Confusion & Career trouble & Mental Illness

Looking back at my last 29 years I am amazed that I survived it. I really am.

hilarious

I have always gone back and forth about what I wanted my career to be. For a while I focused on the medical field because I had heard that is where the money is. And Lord knows I needed that. I got my CNA certificate but never went on to get state certified. At some point I finally managed to get my Associate of Science in Social Sciences. Why I did this I can’t even remember. Later, I revisited the medical field with the idea at Charleston Southern of being a Nurse. I started with that as my major but then realized when I took a tour of the nursing building that as clean as it was, I was not interested. Thought of doing EMT course at Trident Tech. Realized after a lot of research that I can’t stand seeing blood or people hurt. yeah……..

Switched my major to Education. I took a Health and Old Testament class for a semester. It was a relief to be out of a medical major but I did not feel good with the Education major either. I met a nice girl that was 150% into her Education major. She was so happy and excited with the idea of being a teacher. The more she talked about it the more I wanted to get away from her. It had nothing to do with her, I just realized I made a mistake.

FUCK

I ended up leaving the college in the middle of this semester. I regret not at least finishing it out to get the credits because  my grandfather did pay for it. Hindsight is a bitch.

Later, I thought of going into Business. This has been my latest endeavor. I had  never tried this major and for a second it worked. I find business interesting and sometimes get books on how to save money. Rarely though do I get around to reading the books though. Hence, why I am always broke…. -_- I took two classes in Business. Business 101 and Business Ethics. God help you if you EVER take Business Ethics. I thought I was going to die that class felt so hard. After surviving it, I was burned out.  I was signed up for classes this semester but withdrew from everything. I feel miserable about the college and the cost to go. Also, I did not feel I was getting anything out of taking the classes. In all honesty, I probably was and withdrawing may have been a stupid decision.

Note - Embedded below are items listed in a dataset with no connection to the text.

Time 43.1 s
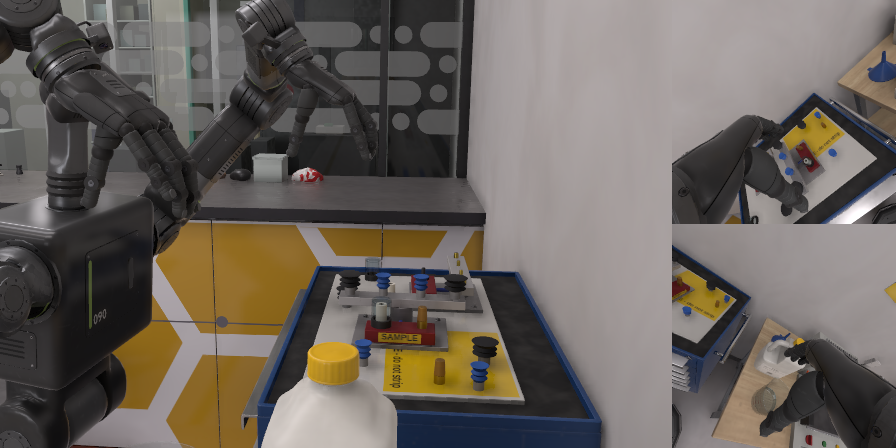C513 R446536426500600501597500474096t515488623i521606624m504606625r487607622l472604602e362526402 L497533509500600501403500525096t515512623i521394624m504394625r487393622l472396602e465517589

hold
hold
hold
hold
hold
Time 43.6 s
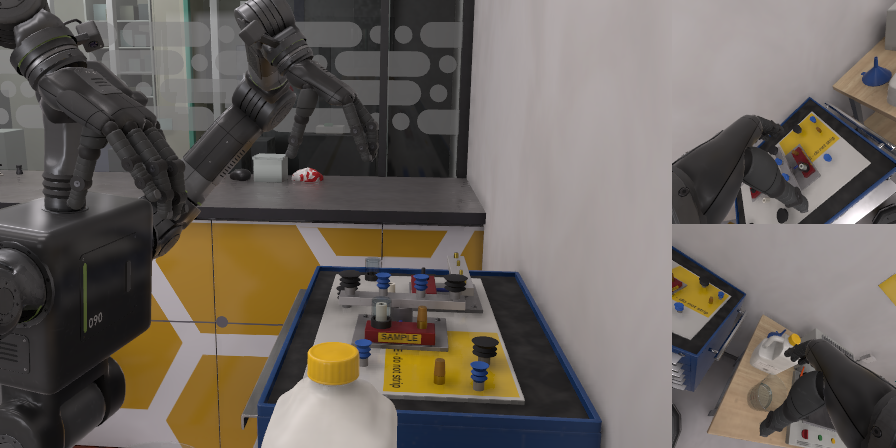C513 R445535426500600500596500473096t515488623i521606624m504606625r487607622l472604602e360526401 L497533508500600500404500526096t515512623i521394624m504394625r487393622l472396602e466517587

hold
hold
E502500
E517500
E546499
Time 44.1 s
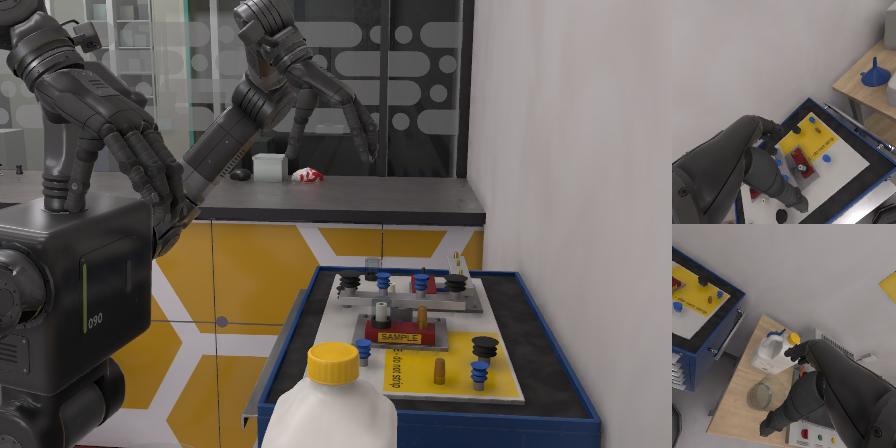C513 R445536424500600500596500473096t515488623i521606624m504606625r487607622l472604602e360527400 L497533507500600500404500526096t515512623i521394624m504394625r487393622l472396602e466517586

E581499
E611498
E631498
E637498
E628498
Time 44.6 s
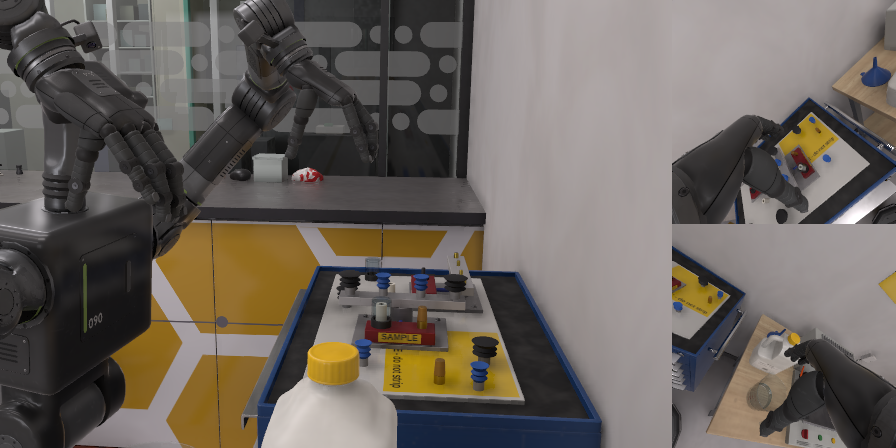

My mind feels like  a roller coaster that never settles. I can never figure out the right path or like something for long enough to stick with it. I will love something hard for a moment and then the moment passes……  Can anyone relate to this? It is tricky and scary to try to organize your life when you never know who exactly you are going to be tomorrow. I went for a very long time without blogging but thankfully the desire to do that did come back.

Adding to the list of things I have tried is Photography. I did it often as a hobby for a long time. I even had an Etsy store. Then people started wanting me to do their portraits (I am horribly introverted) and offering to pay. I tried to push myself to do that but never good. Photography did not feel fun anymore now that people wanted to hire me. Instead of feeling complimented I shut down and stopped. The desire to do it is starting to come back.

I feel like I am on a Ferris wheel.

If you are struggling with career trouble and mental illness please do not feel alone. I am right there with you on all of that. I wish I knew what the answer was. I can tell you that out of EVERYTHING I have tried job wise that the one at only job I have been able to stick with is one at a vets office. I have worked as a Kennel Tech for years, feeding and caring for all the boarding/daycare animals. There is something VERY therapeutic about working with animals. You have to work with them in a setting that works for you. I tried working as a Veterinary Assistant and I did that for a little while. The euthanasias REALLY got to me. I found myself not being able to leave work at the door and crying all the way home. I went back to the kennel department and am much happier.

Though I enjoy it, I know financially I could not make it in Charleston, SC if I were single. That makes me VERY insecure. I am working on a savings account right now so I can build up some back up money. I am always planning and bracing myself for what is going to happen next. No longer do I carry around cans of soup in my trunk or luggage that has not been unpacked. So in many ways, things for a minute have gotten better.